L’histoire en elle-même raconte quelque chose. J’ai été blessé en 1996, l’année des Jeux d’Atlanta. C’était le moment le plus difficile de ma carrière, c’était vraiment l’année où je pouvais être champion olympique et j’ai été champion du monde l’année d’après. Je me souviens que j’ai reçu un courrier d’une personne qui disait : « Vous ne pouvez pas savoir comme ça m’a aidé, j’ai eu un cancer, j’étais dans une phase difficile et en vous voyant je me suis dit qu’il ne faut pas désespérer, il faut toujours se battre ». Heureusement qu’on n’y pense pas et qu’on ne l’imagine pas quand on court, mais les gens vont faire des transferts et c’est ce qui donne du sens. On est finalement loin de ce tour de piste, on ne le fait pas pour ça mais heureusement que ça a du sens, sinon on deviendrait fou.

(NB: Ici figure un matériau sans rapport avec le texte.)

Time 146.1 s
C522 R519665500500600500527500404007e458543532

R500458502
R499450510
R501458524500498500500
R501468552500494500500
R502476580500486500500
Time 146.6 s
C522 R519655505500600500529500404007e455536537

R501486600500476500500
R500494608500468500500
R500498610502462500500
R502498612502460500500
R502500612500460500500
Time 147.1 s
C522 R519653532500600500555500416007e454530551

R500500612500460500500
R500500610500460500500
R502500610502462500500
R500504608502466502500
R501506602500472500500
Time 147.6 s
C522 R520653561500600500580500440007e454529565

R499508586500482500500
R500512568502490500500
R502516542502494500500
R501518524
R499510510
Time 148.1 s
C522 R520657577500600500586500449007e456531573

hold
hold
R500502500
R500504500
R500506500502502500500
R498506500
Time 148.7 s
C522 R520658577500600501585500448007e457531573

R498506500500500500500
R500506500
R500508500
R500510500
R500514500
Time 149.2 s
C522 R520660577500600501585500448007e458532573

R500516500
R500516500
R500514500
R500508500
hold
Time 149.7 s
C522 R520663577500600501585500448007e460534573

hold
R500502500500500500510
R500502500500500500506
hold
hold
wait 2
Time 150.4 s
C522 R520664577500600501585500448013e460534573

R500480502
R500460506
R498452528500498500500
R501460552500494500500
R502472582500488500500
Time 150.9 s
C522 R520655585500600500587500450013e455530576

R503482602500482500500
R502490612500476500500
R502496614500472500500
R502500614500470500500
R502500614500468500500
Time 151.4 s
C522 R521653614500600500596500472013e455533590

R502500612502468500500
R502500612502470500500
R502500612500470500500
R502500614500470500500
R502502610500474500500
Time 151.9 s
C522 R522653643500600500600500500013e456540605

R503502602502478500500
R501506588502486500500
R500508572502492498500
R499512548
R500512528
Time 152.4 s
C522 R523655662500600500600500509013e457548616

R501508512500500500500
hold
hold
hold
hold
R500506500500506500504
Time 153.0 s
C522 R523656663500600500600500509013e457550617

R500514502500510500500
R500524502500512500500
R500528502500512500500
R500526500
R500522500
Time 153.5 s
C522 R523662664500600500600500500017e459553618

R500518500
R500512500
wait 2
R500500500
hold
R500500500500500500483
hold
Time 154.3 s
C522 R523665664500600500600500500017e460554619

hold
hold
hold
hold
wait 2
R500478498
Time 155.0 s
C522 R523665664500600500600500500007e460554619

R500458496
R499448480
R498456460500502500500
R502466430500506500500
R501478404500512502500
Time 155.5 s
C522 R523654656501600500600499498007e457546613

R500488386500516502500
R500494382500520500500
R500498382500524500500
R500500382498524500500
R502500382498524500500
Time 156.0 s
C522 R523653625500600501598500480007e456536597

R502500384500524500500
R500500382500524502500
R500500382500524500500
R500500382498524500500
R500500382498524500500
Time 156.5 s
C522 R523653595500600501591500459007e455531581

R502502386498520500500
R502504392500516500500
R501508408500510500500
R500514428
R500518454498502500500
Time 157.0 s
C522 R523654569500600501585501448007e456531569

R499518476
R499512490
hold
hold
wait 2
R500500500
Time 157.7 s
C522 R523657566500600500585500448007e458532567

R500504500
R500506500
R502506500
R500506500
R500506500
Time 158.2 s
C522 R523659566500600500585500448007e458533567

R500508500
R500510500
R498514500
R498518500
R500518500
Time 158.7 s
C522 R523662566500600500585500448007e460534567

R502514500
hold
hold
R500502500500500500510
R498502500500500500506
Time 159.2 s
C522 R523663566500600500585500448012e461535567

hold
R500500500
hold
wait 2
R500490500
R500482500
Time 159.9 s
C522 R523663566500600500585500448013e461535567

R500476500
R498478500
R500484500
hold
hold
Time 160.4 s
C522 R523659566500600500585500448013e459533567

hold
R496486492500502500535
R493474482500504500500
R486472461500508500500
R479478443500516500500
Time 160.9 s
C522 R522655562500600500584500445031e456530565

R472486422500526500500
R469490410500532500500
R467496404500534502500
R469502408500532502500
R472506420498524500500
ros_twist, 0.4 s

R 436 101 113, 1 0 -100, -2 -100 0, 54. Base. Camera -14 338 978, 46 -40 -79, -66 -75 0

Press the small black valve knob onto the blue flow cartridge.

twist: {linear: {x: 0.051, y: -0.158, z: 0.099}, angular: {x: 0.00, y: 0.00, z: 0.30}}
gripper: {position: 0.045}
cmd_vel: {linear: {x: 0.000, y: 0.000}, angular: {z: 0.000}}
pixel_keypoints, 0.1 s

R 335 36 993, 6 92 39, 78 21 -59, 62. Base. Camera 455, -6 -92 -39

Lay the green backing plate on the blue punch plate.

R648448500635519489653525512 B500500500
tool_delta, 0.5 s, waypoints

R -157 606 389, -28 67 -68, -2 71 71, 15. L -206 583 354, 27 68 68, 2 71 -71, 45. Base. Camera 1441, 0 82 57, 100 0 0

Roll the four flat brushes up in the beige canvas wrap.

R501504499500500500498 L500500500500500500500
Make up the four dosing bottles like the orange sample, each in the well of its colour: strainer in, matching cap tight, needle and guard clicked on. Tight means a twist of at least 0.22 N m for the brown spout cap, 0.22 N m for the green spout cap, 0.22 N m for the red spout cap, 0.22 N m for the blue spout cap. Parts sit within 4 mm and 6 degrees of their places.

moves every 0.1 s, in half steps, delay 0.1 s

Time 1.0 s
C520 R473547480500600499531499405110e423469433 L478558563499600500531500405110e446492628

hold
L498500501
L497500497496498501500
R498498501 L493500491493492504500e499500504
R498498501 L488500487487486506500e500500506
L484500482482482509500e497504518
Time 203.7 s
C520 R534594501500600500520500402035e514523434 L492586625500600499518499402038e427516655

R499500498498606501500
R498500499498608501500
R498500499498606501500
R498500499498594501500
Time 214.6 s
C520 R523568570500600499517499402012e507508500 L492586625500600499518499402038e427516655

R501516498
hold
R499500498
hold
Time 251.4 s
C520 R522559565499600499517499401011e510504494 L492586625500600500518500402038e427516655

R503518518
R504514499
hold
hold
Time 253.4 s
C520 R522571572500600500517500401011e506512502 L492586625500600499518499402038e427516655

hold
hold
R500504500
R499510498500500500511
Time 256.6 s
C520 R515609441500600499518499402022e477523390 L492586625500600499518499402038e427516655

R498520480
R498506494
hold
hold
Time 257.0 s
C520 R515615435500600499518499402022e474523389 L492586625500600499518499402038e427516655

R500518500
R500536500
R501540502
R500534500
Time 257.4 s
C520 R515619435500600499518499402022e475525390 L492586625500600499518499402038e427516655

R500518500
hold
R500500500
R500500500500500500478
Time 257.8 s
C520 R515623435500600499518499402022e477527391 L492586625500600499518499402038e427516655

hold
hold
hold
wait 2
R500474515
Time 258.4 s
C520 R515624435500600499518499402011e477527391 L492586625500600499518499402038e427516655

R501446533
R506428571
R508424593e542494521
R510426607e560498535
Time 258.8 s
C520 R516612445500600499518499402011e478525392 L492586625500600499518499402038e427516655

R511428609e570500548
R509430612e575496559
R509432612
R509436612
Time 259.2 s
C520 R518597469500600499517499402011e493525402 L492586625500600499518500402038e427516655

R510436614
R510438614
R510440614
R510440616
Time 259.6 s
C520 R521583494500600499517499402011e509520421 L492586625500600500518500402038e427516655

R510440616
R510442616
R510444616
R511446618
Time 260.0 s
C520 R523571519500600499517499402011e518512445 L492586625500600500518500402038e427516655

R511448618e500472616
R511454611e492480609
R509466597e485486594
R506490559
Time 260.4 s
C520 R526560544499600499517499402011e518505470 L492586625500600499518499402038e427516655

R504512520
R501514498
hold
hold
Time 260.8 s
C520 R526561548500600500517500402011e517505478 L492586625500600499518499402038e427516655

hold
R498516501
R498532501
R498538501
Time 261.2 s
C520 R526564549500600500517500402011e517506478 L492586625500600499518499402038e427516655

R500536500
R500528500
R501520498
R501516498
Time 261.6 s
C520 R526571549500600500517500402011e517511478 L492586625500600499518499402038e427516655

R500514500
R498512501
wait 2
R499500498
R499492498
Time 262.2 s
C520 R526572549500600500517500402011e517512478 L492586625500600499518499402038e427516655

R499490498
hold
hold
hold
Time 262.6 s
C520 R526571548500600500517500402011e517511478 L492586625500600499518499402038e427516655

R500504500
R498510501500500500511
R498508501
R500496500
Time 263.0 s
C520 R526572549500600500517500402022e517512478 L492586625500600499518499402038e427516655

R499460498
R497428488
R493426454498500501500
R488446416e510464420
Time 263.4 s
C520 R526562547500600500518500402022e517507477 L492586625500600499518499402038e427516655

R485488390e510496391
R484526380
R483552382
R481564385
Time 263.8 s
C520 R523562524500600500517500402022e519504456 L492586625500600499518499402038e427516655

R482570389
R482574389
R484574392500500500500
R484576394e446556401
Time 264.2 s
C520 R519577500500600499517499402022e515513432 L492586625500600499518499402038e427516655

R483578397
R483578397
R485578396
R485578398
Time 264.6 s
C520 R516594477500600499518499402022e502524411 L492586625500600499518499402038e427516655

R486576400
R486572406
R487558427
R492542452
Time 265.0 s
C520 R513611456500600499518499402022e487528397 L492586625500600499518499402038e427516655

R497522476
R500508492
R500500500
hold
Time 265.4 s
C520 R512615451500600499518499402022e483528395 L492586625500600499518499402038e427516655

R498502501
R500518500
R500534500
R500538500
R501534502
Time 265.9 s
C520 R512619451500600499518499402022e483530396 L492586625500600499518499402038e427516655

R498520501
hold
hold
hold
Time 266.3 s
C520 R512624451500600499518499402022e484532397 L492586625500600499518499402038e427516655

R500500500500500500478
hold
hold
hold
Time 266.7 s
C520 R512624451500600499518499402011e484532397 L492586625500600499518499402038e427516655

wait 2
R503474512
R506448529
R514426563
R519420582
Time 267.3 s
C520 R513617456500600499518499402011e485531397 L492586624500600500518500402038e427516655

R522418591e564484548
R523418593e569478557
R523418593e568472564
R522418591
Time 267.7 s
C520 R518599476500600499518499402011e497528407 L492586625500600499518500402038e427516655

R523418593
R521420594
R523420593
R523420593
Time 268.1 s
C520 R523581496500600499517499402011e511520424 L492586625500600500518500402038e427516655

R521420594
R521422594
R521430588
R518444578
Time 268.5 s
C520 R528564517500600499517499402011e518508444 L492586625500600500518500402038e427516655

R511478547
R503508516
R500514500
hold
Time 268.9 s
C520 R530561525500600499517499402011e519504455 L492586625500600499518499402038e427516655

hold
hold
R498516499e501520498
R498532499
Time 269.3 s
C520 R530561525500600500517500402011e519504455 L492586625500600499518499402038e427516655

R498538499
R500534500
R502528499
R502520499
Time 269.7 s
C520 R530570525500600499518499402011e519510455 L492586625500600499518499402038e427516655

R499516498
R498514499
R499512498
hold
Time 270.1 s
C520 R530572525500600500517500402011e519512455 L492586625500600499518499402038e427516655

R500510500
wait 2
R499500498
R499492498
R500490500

Vous avez un jeune devant vous qui veut devenir sportif. Que lui dites-vous ?

Je lui dis : « Fais-le pour les bonnes raisons ! Fais-le pour ce que tu as là, plus que là encore, pour ce qui te fait vibrer, mais fais-le pour les bonnes raisons ! Fais-le pour le parcours, pour l’aventure, pour la quête, et pas forcément pour…, pour un titre, bien sûr, pourquoi pas ? Pour devenir champion du monde. Mais pour le devenir, pas pour l’être. Pour devenir champion du monde ou champion olympique, pas pour l’être, champion du monde ou champion olympique.  Parce que l’enrichissement est sur le parcours souvent. On est des chercheurs d’or, oui, mais à la différence que, si on s’y prend bien, on s’enrichit beaucoup plus en chemin qu’à l’arrivée, même si à l’arrivée, on ne peut rien trouver. » Voilà, c’est ce que je lui conseillerais, et là il ne perdra jamais son temps et il ne sera jamais frustré.